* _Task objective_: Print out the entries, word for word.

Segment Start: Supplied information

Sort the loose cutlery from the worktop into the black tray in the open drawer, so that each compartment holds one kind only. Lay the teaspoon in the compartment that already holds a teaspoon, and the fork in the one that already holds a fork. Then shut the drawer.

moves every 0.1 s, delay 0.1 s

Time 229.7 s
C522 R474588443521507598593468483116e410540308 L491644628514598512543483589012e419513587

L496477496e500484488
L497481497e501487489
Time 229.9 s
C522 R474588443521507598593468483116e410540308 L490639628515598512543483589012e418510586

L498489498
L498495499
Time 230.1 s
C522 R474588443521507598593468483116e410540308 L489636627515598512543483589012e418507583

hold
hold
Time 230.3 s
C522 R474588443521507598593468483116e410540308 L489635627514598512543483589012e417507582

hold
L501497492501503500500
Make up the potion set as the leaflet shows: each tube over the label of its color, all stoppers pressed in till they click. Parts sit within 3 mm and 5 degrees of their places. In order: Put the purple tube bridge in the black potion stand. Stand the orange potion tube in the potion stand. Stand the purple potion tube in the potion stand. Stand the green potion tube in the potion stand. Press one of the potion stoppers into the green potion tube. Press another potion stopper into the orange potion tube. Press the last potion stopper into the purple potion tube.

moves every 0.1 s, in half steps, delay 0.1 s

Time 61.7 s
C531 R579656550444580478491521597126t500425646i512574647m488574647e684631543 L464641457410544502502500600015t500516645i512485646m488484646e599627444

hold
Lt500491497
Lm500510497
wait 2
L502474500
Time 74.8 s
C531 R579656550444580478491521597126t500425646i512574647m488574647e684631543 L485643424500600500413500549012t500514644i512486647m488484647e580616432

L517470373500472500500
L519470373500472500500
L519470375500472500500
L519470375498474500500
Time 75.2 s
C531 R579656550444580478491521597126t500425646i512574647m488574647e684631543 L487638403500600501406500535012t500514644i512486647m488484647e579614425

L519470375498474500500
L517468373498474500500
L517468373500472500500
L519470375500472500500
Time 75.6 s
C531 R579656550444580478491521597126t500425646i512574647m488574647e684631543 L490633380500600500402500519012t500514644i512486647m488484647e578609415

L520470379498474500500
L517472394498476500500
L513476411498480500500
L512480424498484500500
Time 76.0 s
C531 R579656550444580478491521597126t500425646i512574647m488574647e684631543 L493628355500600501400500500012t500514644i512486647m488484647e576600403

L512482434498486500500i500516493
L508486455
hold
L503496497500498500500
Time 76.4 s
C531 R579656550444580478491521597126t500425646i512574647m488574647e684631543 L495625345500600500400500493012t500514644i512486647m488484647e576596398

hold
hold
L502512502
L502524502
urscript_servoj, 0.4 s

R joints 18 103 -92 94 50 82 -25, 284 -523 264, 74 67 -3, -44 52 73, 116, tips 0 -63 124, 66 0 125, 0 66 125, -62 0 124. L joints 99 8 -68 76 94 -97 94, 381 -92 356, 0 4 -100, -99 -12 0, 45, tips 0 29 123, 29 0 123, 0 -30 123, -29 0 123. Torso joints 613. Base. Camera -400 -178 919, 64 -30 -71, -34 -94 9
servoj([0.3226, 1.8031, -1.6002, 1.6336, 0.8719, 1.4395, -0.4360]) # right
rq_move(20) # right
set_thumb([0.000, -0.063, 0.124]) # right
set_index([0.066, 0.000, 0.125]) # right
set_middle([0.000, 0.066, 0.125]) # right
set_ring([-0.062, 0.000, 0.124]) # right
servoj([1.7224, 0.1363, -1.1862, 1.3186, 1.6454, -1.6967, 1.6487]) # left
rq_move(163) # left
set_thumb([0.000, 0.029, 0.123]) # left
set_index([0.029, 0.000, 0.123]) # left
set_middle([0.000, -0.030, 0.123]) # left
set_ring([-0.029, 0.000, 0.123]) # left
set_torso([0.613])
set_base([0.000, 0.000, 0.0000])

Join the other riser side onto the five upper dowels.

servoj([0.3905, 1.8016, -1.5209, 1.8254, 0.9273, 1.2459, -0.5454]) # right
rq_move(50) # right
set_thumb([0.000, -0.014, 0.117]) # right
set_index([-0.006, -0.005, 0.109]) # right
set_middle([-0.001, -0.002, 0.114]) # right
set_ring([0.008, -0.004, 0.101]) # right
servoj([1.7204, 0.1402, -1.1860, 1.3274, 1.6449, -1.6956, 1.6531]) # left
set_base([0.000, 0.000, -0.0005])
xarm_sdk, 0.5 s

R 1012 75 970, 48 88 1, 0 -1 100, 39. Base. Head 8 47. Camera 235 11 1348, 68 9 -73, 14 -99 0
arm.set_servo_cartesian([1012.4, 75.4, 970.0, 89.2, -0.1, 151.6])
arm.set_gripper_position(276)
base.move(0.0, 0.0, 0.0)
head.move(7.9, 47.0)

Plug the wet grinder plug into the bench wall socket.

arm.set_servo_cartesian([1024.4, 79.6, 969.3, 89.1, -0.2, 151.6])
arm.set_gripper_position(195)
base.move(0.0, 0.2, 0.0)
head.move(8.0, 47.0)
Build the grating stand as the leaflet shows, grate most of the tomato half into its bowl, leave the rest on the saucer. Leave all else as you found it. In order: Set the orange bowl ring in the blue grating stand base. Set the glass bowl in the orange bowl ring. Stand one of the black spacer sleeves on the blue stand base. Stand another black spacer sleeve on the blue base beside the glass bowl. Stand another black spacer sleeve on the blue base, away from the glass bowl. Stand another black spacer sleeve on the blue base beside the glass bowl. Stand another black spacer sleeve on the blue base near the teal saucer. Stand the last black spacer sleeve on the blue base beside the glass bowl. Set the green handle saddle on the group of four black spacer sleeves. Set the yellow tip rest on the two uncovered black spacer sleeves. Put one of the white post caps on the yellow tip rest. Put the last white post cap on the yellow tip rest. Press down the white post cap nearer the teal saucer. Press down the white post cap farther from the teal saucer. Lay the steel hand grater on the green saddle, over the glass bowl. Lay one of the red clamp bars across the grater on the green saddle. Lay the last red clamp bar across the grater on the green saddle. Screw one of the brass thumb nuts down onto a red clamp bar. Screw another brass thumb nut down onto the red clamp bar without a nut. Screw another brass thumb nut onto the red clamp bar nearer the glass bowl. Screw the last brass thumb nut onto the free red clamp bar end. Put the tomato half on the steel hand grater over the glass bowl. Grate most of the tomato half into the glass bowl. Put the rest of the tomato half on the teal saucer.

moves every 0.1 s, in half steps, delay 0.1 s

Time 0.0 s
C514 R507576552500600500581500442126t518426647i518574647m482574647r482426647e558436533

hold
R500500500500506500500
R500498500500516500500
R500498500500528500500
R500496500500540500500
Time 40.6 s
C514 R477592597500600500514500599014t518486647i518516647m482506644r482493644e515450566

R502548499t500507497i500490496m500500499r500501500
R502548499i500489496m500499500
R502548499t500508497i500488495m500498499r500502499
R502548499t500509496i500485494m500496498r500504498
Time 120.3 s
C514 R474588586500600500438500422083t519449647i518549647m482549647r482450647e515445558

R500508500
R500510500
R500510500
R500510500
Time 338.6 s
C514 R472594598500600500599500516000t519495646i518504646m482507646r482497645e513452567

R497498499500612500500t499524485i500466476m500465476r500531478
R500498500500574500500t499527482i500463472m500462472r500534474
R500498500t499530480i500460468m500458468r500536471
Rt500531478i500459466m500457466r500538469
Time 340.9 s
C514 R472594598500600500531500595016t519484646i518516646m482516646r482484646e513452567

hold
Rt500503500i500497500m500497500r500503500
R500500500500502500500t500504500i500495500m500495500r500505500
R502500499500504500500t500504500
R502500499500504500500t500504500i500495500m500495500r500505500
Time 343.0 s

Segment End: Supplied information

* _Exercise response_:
Sort the loose cutlery from the worktop into the black tray in the open drawer, so that each compartment holds one kind only. Lay the teaspoon in the compartment that already holds a teaspoon, and the fork in the one that already holds a fork. Then shut the drawer.

moves every 0.1 s, delay 0.1 s

Time 229.7 s
C522 R474588443521507598593468483116e410540308 L491644628514598512543483589012e419513587

L496477496e500484488
L497481497e501487489
Time 229.9 s
C522 R474588443521507598593468483116e410540308 L490639628515598512543483589012e418510586

L498489498
L498495499
Time 230.1 s
C522 R474588443521507598593468483116e410540308 L489636627515598512543483589012e418507583

hold
hold
Time 230.3 s
C522 R474588443521507598593468483116e410540308 L489635627514598512543483589012e417507582

hold
L501497492501503500500
Make up the potion set as the leaflet shows: each tube over the label of its color, all stoppers pressed in till they click. Parts sit within 3 mm and 5 degrees of their places. In order: Put the purple tube bridge in the black potion stand. Stand the orange potion tube in the potion stand. Stand the purple potion tube in the potion stand. Stand the green potion tube in the potion stand. Press one of the potion stoppers into the green potion tube. Press another potion stopper into the orange potion tube. Press the last potion stopper into the purple potion tube.

moves every 0.1 s, in half steps, delay 0.1 s

Time 61.7 s
C531 R579656550444580478491521597126t500425646i512574647m488574647e684631543 L464641457410544502502500600015t500516645i512485646m488484646e599627444

hold
Lt500491497
Lm500510497
wait 2
L502474500
Time 74.8 s
C531 R579656550444580478491521597126t500425646i512574647m488574647e684631543 L485643424500600500413500549012t500514644i512486647m488484647e580616432

L517470373500472500500
L519470373500472500500
L519470375500472500500
L519470375498474500500
Time 75.2 s
C531 R579656550444580478491521597126t500425646i512574647m488574647e684631543 L487638403500600501406500535012t500514644i512486647m488484647e579614425

L519470375498474500500
L517468373498474500500
L517468373500472500500
L519470375500472500500
Time 75.6 s
C531 R579656550444580478491521597126t500425646i512574647m488574647e684631543 L490633380500600500402500519012t500514644i512486647m488484647e578609415

L520470379498474500500
L517472394498476500500
L513476411498480500500
L512480424498484500500
Time 76.0 s
C531 R579656550444580478491521597126t500425646i512574647m488574647e684631543 L493628355500600501400500500012t500514644i512486647m488484647e576600403

L512482434498486500500i500516493
L508486455
hold
L503496497500498500500
Time 76.4 s
C531 R579656550444580478491521597126t500425646i512574647m488574647e684631543 L495625345500600500400500493012t500514644i512486647m488484647e576596398

hold
hold
L502512502
L502524502
urscript_servoj, 0.4 s

R joints 18 103 -92 94 50 82 -25, 284 -523 264, 74 67 -3, -44 52 73, 116, tips 0 -63 124, 66 0 125, 0 66 125, -62 0 124. L joints 99 8 -68 76 94 -97 94, 381 -92 356, 0 4 -100, -99 -12 0, 45, tips 0 29 123, 29 0 123, 0 -30 123, -29 0 123. Torso joints 613. Base. Camera -400 -178 919, 64 -30 -71, -34 -94 9
servoj([0.3226, 1.8031, -1.6002, 1.6336, 0.8719, 1.4395, -0.4360]) # right
rq_move(20) # right
set_thumb([0.000, -0.063, 0.124]) # right
set_index([0.066, 0.000, 0.125]) # right
set_middle([0.000, 0.066, 0.125]) # right
set_ring([-0.062, 0.000, 0.124]) # right
servoj([1.7224, 0.1363, -1.1862, 1.3186, 1.6454, -1.6967, 1.6487]) # left
rq_move(163) # left
set_thumb([0.000, 0.029, 0.123]) # left
set_index([0.029, 0.000, 0.123]) # left
set_middle([0.000, -0.030, 0.123]) # left
set_ring([-0.029, 0.000, 0.123]) # left
set_torso([0.613])
set_base([0.000, 0.000, 0.0000])

Join the other riser side onto the five upper dowels.

servoj([0.3905, 1.8016, -1.5209, 1.8254, 0.9273, 1.2459, -0.5454]) # right
rq_move(50) # right
set_thumb([0.000, -0.014, 0.117]) # right
set_index([-0.006, -0.005, 0.109]) # right
set_middle([-0.001, -0.002, 0.114]) # right
set_ring([0.008, -0.004, 0.101]) # right
servoj([1.7204, 0.1402, -1.1860, 1.3274, 1.6449, -1.6956, 1.6531]) # left
set_base([0.000, 0.000, -0.0005])
xarm_sdk, 0.5 s

R 1012 75 970, 48 88 1, 0 -1 100, 39. Base. Head 8 47. Camera 235 11 1348, 68 9 -73, 14 -99 0
arm.set_servo_cartesian([1012.4, 75.4, 970.0, 89.2, -0.1, 151.6])
arm.set_gripper_position(276)
base.move(0.0, 0.0, 0.0)
head.move(7.9, 47.0)

Plug the wet grinder plug into the bench wall socket.

arm.set_servo_cartesian([1024.4, 79.6, 969.3, 89.1, -0.2, 151.6])
arm.set_gripper_position(195)
base.move(0.0, 0.2, 0.0)
head.move(8.0, 47.0)
Build the grating stand as the leaflet shows, grate most of the tomato half into its bowl, leave the rest on the saucer. Leave all else as you found it. In order: Set the orange bowl ring in the blue grating stand base. Set the glass bowl in the orange bowl ring. Stand one of the black spacer sleeves on the blue stand base. Stand another black spacer sleeve on the blue base beside the glass bowl. Stand another black spacer sleeve on the blue base, away from the glass bowl. Stand another black spacer sleeve on the blue base beside the glass bowl. Stand another black spacer sleeve on the blue base near the teal saucer. Stand the last black spacer sleeve on the blue base beside the glass bowl. Set the green handle saddle on the group of four black spacer sleeves. Set the yellow tip rest on the two uncovered black spacer sleeves. Put one of the white post caps on the yellow tip rest. Put the last white post cap on the yellow tip rest. Press down the white post cap nearer the teal saucer. Press down the white post cap farther from the teal saucer. Lay the steel hand grater on the green saddle, over the glass bowl. Lay one of the red clamp bars across the grater on the green saddle. Lay the last red clamp bar across the grater on the green saddle. Screw one of the brass thumb nuts down onto a red clamp bar. Screw another brass thumb nut down onto the red clamp bar without a nut. Screw another brass thumb nut onto the red clamp bar nearer the glass bowl. Screw the last brass thumb nut onto the free red clamp bar end. Put the tomato half on the steel hand grater over the glass bowl. Grate most of the tomato half into the glass bowl. Put the rest of the tomato half on the teal saucer.

moves every 0.1 s, in half steps, delay 0.1 s

Time 0.0 s
C514 R507576552500600500581500442126t518426647i518574647m482574647r482426647e558436533

hold
R500500500500506500500
R500498500500516500500
R500498500500528500500
R500496500500540500500
Time 40.6 s
C514 R477592597500600500514500599014t518486647i518516647m482506644r482493644e515450566

R502548499t500507497i500490496m500500499r500501500
R502548499i500489496m500499500
R502548499t500508497i500488495m500498499r500502499
R502548499t500509496i500485494m500496498r500504498
Time 120.3 s
C514 R474588586500600500438500422083t519449647i518549647m482549647r482450647e515445558

R500508500
R500510500
R500510500
R500510500
Time 338.6 s
C514 R472594598500600500599500516000t519495646i518504646m482507646r482497645e513452567

R497498499500612500500t499524485i500466476m500465476r500531478
R500498500500574500500t499527482i500463472m500462472r500534474
R500498500t499530480i500460468m500458468r500536471
Rt500531478i500459466m500457466r500538469
Time 340.9 s
C514 R472594598500600500531500595016t519484646i518516646m482516646r482484646e513452567

hold
Rt500503500i500497500m500497500r500503500
R500500500500502500500t500504500i500495500m500495500r500505500
R502500499500504500500t500504500
R502500499500504500500t500504500i500495500m500495500r500505500
Time 343.0 s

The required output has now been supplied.